En este caso las frutas protagonistas son el plátano (un básico, cómo no!) y la pera, y el toque que hace estos muffins completamente irresistibles son los trozos de chocolate puro en su interior. Ya veréis que es una receta muy fácil, con ingredientes que ya podemos encontrar en cualquier supermercado y en cuestión de media hora (entre la preparación y el horneado) la tendréis lista.

INGREDIENTES (para 9-10 muffins medianos)

Ingredientes húmedos

  • 1 plátano maduro
  • 1 pera grande madura (250 gr aprox., he utilizado la variedad Conferencia)
  • 2 huevos ecológicos
  • 1 cucharada sopera generosa (CS) de aceite de coco
  • 60 ml de sirope de arce (1/4 de taza)
  • *opcional: 1/2 cucharadita de esencia de vainilla

Ingredientes secos:

  • 1 taza de harina integral de espelta
  • 1 taza de copos finos de avena
  • 1/2 taza de almendra molida
  • 1 cucharadita de canela en polvo
  • 1 pizca de sal
  • 2 cucharaditas de levadura química
  • 1/2 cucharadita de bicarbonato sódico
  • 50 gr de chocolate puro (mínimo 70 % cacao, yo he utilizado 85%)

RECETA

Precalentamos el horno a 190 ºC.

Por una parte pisamos el plátano con un tenedor, rallamos la pera con un rallador y añadimos el resto de ingredientes húmedos. El aceite de coco debemos calentarlo en un cazo o en el microondas hasta que quede líquido.

Por otra parte mezclamos todos los ingredientes secos menos el chocolate en un cuenco y mezclamos con los ingredientes húmedos poco a poco, hasta conseguir una masa homogénea. A continuación, picamos el chocolate con la ayuda de un cuchillo grande afilado sin llegar a conseguir trozos demasiado pequeños (de alrededor de 1 cm) y añadimos a la masa.

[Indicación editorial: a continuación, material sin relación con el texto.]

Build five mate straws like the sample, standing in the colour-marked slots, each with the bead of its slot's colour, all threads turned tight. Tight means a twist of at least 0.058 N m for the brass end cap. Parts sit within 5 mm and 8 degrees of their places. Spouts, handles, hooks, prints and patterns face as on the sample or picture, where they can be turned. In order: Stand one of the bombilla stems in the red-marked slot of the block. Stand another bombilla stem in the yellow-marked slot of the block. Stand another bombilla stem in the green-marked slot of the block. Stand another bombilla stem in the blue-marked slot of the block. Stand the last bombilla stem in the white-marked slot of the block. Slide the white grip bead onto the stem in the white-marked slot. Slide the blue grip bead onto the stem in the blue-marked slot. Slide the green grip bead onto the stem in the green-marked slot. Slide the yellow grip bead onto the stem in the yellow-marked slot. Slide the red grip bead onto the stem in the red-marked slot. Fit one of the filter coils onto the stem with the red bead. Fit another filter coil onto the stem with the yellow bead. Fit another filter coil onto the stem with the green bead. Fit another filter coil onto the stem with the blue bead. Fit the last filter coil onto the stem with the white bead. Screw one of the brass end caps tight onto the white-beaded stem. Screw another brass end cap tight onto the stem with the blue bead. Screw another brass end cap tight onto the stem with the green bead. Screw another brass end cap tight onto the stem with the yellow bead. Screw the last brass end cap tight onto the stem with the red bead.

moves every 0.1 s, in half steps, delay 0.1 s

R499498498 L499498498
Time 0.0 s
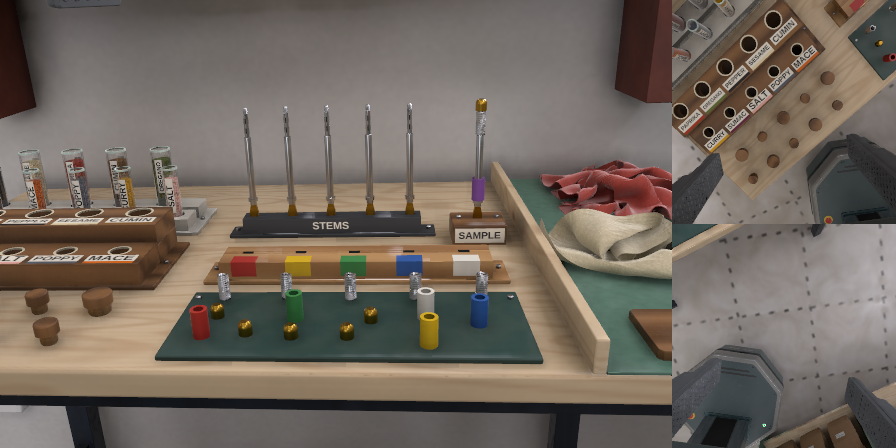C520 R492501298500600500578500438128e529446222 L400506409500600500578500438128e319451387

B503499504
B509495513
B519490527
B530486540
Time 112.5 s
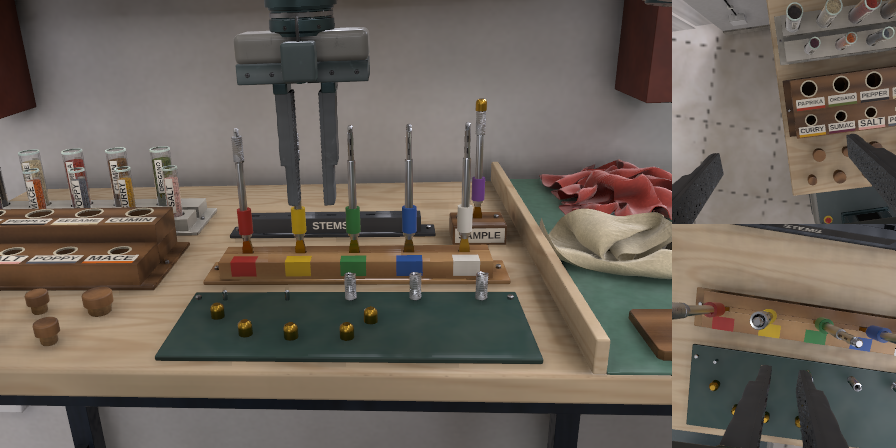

Cuando tengamos la masa preparada, engrasamos el molde para muffins con aceite de coco o con aceite de oliva (con muy poca cantidad es suficiente) con ayuda de los dedos. En  mi caso he utilizado un molde para 12 muffins medianos y ha llegado para 10 muffins, colocando 2 cucharadas soperas de masa en cada hueco.

Introducimos en el horno durante 15-20 minutos, hasta que pinchemos con un cuchillo y salga “seco”. Una vez los sacamos del horno, desmoldamos con cuidado cuando hayan enfriado un poco, y dejamos enfriar en una rejilla (para evitar que su propio calor continue cocinándolos y queden demasiado secos).

Una vez fríos podemos conservarlos en la nevera en un recipiente de vidrio y consumir durante los siguientes 2-3 días. Yo suelo calentarlos antes de comerlos en la parte superior de la tostadora, así ablandan un poquito tanto los muffins como el chocolate… ya veréis qué vicio!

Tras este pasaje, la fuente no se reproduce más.